If someone merely asks, "How are you?" with the predictable sad head tilt necessary while talking to a cancer sufferer, I just say "Hanging in there, thank you. How are you?" and leave it at that. But if they start asking more detailed questions about my recovery, all I want is for them to listen to the answer. Really listen the way I listen while they tell me about their life and issues. I'm not looking for advice, miracle cures, anecdotal tales of people they know who either died from rectal cancer or had a miraculous cure from eating beetle intestines, or for sympathy. I just want them to understand a little better why I have to say no when they invite me places or ask impossible favors from me. I'd like them to understand that it's not as simple as, "The cancer's out, your treatments are over, time to get back to your pre-cancer life! Let's go!" The cancer leaves issues, the surgeries leave issues, the treatments leave issues, and the mental stress leaves issues. Give me time and space to deal with those issues and if you don't want to really listen to the description of those issues, don't ask. Just smile when I say I'm hanging in there and leave it at that.
As for Big Carrot, I've had a lot of really, really rough nights perched atop my Squatty Potty since my reversal, but the absolute worst one, the one I will always remember, was after I decided to introduce a couple of raw carrots into my diet and see how it went. It felt like I swallowed a couple of live lobsters whole- shell, claws, the whole kitten caboodle- and they were trying to fight their way out. If eating carrots is the only way to prevent a recurrence, I'm doomed. I'm not hosting another lobster heavyweight bout in my intestines. I'd rather drink a fruit smoothie full of almonds.

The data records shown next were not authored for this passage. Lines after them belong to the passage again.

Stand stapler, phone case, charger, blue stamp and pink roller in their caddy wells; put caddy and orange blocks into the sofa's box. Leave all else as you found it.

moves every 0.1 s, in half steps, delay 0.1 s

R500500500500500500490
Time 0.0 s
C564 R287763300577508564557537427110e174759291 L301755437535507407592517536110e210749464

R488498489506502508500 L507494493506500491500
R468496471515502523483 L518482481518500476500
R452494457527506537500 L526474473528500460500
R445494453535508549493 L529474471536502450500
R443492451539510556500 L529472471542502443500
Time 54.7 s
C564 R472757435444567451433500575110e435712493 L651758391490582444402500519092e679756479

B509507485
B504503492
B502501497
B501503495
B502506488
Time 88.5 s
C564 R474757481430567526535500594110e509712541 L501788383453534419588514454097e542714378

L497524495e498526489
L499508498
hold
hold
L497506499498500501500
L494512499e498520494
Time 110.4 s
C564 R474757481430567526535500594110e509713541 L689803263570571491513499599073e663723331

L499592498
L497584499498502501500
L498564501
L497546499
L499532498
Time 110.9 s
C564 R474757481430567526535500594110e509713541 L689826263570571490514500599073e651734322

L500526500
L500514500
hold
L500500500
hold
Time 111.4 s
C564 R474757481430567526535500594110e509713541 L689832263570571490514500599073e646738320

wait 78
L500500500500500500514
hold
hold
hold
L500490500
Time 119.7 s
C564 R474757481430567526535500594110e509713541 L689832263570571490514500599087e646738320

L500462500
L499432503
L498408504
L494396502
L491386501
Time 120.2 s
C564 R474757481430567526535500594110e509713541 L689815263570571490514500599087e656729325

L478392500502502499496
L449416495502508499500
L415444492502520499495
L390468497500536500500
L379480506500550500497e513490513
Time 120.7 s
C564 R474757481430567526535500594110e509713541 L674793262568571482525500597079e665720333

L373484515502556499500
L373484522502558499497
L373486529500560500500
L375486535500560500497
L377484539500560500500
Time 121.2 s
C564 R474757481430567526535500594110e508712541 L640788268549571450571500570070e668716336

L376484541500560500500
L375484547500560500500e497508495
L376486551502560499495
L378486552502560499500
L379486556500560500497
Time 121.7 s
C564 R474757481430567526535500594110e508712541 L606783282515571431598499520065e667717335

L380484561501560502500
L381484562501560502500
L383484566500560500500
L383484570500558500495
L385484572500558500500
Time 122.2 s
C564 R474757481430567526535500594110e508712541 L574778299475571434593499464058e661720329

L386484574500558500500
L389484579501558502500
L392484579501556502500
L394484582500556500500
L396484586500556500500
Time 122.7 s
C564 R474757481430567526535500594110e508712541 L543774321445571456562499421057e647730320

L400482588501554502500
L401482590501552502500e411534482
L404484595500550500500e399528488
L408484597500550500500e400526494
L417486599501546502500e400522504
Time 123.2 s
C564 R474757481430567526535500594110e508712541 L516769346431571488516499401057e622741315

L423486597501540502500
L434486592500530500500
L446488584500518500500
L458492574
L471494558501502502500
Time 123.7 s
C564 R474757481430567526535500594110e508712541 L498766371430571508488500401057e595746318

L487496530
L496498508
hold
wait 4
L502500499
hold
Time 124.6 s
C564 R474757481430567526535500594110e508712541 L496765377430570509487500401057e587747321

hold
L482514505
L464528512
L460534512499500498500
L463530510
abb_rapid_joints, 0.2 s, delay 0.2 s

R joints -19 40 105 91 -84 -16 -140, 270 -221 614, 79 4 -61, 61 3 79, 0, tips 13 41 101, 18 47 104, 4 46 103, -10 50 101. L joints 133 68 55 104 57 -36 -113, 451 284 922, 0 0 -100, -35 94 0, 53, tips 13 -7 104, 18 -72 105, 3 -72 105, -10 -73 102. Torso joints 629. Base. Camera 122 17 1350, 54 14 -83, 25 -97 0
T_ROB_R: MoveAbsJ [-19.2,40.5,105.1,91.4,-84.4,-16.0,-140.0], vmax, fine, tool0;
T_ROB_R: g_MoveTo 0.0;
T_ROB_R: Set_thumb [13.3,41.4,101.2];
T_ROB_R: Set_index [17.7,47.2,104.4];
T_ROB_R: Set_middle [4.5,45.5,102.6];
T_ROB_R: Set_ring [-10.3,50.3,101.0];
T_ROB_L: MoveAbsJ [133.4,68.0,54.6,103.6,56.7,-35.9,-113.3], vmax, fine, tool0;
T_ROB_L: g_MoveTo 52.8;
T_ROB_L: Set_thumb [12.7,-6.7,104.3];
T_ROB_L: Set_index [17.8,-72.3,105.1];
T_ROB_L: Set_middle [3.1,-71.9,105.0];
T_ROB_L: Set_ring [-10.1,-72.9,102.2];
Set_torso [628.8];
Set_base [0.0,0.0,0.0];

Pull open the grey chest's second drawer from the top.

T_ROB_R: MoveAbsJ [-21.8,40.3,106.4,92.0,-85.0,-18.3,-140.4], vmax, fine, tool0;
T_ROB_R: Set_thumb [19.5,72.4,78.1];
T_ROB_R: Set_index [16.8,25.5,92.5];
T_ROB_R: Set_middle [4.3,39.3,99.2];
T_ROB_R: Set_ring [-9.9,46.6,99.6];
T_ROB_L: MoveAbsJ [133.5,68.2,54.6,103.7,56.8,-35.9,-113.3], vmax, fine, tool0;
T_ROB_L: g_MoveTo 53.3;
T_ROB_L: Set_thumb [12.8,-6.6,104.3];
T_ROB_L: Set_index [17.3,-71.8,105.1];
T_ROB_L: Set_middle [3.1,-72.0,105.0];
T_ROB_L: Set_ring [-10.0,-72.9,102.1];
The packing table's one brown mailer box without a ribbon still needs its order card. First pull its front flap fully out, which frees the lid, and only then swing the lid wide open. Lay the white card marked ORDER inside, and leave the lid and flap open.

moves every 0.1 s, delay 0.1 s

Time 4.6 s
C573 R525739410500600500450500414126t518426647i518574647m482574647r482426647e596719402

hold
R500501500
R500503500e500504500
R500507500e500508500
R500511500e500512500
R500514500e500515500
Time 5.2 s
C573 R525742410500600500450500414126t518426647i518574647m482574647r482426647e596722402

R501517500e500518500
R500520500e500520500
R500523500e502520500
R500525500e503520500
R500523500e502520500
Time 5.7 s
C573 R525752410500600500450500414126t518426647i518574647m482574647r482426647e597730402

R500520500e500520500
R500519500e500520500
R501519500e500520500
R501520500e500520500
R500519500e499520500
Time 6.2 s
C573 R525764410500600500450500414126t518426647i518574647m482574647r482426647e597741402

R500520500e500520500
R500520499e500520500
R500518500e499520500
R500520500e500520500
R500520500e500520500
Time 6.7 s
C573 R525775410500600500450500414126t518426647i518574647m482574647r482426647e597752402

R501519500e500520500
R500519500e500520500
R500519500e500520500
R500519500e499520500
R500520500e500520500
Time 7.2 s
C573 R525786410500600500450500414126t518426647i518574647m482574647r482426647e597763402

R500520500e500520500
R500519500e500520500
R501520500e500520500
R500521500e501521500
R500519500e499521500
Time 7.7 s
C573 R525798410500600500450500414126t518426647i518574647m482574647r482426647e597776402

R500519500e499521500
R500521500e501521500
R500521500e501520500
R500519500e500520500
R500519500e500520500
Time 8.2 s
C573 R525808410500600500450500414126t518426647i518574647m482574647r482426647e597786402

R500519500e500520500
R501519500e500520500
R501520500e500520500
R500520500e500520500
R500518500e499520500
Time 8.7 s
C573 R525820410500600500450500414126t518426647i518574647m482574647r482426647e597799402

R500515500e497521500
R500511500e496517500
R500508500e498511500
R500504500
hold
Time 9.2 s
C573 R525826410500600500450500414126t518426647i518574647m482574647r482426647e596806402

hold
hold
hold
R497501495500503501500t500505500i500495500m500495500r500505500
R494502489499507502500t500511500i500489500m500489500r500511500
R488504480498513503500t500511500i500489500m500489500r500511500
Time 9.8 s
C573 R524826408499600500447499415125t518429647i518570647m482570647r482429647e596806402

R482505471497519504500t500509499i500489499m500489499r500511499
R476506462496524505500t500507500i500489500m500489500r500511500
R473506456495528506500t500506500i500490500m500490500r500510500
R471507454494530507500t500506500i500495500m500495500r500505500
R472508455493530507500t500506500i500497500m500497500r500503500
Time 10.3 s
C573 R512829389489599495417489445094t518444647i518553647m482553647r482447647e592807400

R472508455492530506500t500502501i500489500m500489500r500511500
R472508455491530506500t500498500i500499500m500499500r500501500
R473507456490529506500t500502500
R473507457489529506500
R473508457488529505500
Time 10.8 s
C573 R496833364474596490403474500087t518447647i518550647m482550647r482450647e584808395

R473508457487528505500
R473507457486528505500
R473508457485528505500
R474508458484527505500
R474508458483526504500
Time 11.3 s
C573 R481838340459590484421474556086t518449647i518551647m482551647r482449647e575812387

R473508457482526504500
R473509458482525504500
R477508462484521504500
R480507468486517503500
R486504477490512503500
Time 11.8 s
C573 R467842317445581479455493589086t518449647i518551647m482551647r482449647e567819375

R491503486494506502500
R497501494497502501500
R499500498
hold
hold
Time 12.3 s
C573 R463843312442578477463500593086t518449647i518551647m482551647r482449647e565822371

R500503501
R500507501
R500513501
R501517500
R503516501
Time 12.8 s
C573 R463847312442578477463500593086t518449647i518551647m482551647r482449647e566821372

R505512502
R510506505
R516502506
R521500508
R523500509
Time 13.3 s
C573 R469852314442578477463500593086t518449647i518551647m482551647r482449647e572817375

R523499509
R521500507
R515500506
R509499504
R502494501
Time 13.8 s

One last chapter to this novel-- The first question I asked my top-rated colorectal surgeon when he told me it was cancer was, "Could I have prevented this?" and he said, "No, there was nothing you could have done differently that would have kept this cancer from growing in your body." So any attempts by well-meaning individuals to blame me for getting this sucky, sucky disease go in one ear and out the other. I don't have time or patience for the blame game. I'd much rather work on getting healthy in the future than beat myself up over what I should or shouldn't have done in the past. But that's just me.
Judy-who will never be a victim of Big Carrot again!
Maggie Nell wrote:A thread on the same theme that was prepped circa 2013
viewtopic.php?f=1&t=43511
inorganic8 wrote:I don't know how this site feels about thread resurrection, but I just had to share some more venting. My DH is now in hospice, and is resting comfortably. For that I am grateful. However, it is still amazing the things people think are ok to say to me right now.
It is truly amazing what people think is "helpful."